Verify that calculated sample sizes achieve target power:

# Use result from Example 1
power_result <- power2MixedContinuousBinary(
  n1 = result_balanced$n1,
  n2 = result_balanced$n2,
  delta = 0.5,
  sd = 1,
  p1 = 0.7,
  p2 = 0.5,
  rho = 0.5,
  alpha = 0.025,
  Test = "AN"
)

cat("Target power: 0.80\n")
#> Target power: 0.80
cat("Achieved power (Continuous endpoint):", round(as.numeric(power_result$power1), 4), "\n")
#> Achieved power (Continuous endpoint):
cat("Achieved power (Binary endpoint):", round(as.numeric(power_result$power2), 4), "\n")
#> Achieved power (Binary endpoint):
cat("Achieved power (Co-primary):", round(as.numeric(power_result$powerCoprimary), 4), "\n")
#> Achieved power (Co-primary): 0.8044

Practical Recommendations

Design Considerations

Estimating biserial correlation: Use pilot data or historical studies; be conservative if uncertain.
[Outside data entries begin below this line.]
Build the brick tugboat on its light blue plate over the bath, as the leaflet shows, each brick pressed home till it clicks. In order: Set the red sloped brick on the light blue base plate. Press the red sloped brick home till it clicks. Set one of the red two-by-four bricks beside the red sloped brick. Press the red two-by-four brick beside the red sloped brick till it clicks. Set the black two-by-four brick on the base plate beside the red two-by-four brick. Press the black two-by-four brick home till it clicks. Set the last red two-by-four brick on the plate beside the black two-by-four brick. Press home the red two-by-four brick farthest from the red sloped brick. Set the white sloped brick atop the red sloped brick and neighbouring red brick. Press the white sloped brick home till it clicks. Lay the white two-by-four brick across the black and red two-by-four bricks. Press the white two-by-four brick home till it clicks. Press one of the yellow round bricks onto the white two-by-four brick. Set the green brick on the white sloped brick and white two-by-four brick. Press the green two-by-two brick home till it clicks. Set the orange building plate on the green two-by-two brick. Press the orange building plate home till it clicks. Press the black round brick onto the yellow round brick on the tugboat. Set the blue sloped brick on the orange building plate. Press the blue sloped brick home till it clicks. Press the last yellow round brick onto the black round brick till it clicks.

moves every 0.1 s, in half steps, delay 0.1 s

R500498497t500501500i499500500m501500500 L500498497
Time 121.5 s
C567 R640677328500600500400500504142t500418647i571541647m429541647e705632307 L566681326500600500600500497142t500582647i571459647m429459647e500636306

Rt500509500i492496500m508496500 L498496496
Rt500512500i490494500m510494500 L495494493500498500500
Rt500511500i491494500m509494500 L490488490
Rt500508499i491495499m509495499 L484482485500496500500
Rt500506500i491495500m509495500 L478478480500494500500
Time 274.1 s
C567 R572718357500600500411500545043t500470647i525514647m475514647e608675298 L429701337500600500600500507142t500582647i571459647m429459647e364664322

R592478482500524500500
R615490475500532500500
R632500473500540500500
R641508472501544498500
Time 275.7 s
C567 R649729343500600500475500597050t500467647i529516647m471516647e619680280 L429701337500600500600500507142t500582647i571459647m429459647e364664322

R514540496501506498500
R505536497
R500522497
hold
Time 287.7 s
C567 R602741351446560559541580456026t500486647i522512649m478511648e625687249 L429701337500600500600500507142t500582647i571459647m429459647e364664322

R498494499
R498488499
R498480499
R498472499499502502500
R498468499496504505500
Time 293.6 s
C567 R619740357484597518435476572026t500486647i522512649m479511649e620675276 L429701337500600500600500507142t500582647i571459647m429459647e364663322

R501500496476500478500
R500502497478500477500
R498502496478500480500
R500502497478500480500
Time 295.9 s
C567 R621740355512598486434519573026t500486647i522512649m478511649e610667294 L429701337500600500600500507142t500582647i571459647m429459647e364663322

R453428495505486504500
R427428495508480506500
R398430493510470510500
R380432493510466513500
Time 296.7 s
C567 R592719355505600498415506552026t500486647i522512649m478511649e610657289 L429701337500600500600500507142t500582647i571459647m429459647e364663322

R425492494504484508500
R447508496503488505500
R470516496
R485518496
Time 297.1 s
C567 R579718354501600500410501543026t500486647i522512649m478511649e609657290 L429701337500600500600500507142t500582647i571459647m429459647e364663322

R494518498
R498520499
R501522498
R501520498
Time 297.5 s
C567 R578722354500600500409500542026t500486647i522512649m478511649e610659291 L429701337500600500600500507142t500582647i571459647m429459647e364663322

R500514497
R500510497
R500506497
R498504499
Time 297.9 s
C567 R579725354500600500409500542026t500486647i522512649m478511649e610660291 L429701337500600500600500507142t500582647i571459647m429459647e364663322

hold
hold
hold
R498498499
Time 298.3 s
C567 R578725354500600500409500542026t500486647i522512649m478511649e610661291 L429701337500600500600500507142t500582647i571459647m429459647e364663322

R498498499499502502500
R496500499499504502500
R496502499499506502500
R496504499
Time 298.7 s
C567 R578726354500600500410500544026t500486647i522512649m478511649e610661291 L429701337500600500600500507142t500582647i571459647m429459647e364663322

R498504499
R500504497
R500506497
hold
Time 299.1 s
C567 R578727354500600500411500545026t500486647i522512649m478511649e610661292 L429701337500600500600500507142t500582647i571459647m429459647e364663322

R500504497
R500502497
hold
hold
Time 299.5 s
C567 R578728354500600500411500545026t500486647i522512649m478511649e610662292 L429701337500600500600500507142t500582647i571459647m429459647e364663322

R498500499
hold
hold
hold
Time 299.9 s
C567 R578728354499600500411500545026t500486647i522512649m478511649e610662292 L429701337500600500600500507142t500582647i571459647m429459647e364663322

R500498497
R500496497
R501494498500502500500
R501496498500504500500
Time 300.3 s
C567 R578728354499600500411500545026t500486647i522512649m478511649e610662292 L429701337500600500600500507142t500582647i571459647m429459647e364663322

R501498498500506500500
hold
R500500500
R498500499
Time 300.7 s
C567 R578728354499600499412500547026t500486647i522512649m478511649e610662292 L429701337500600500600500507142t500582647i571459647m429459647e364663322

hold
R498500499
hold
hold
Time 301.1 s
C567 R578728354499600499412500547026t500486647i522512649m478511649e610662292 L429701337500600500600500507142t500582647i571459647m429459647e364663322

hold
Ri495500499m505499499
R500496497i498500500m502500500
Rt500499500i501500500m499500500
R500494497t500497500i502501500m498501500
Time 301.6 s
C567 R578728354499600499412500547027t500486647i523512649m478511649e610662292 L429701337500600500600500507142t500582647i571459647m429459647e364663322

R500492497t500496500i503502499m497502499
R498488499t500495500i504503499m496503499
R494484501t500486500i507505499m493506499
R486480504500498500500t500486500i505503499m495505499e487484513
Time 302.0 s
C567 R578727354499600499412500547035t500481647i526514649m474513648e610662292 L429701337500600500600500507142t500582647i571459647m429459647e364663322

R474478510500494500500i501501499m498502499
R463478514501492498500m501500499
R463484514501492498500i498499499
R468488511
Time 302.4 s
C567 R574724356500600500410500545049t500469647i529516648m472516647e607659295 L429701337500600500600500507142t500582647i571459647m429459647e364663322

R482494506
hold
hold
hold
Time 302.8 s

Biserial correlation is more challenging to estimate than Pearson correlation.
Latent variable assumption: Ensure the binary endpoint conceptually has an underlying continuous scale (e.g., “improved” means crossing a threshold on a continuous improvement scale).
Test method selection:
- AN: Most common, smallest sample size
- ANc: Adds continuity correction for conservatism
- AS: Uses arcsine transformation for variance stabilization
- ASc: Combines arcsine transformation with continuity correction
- Fisher: Provides exact inference but computationally intensive
Balanced allocation: Generally most efficient ( $\kappa = 1$ , i.e., $r = 1$ ) unless practical constraints require otherwise.
Sensitivity analysis: Calculate for range of plausible correlations and effect sizes.

When to Use This Method

Use mixed continuous-binary methods when:

One endpoint is naturally continuous (e.g., change in test score)
Other endpoint is naturally binary (e.g., clinical response yes/no)
Both endpoints are clinically meaningful co-primary endpoints
Sample sizes are moderate to large ( $N > 50$ )

Challenges and Considerations

Correlation estimation: Biserial correlation involves a latent variable and is harder to estimate than Pearson correlation
Threshold specification: The dichotomization threshold affects correlation; ensure it’s clinically meaningful
Asymmetric power: Mixed endpoints often have unequal power for the two endpoints; the endpoint with lower power dominates sample size
Asymptotic approximation: Methods rely on asymptotic normality; may not be accurate for very small samples ( $N < 50$ )

References

Sozu, T., Sugimoto, T., & Hamasaki, T. (2012). Sample size determination in clinical trials with multiple co-primary endpoints including mixed continuous and binary variables. Biometrical Journal, 54(5), 716-729.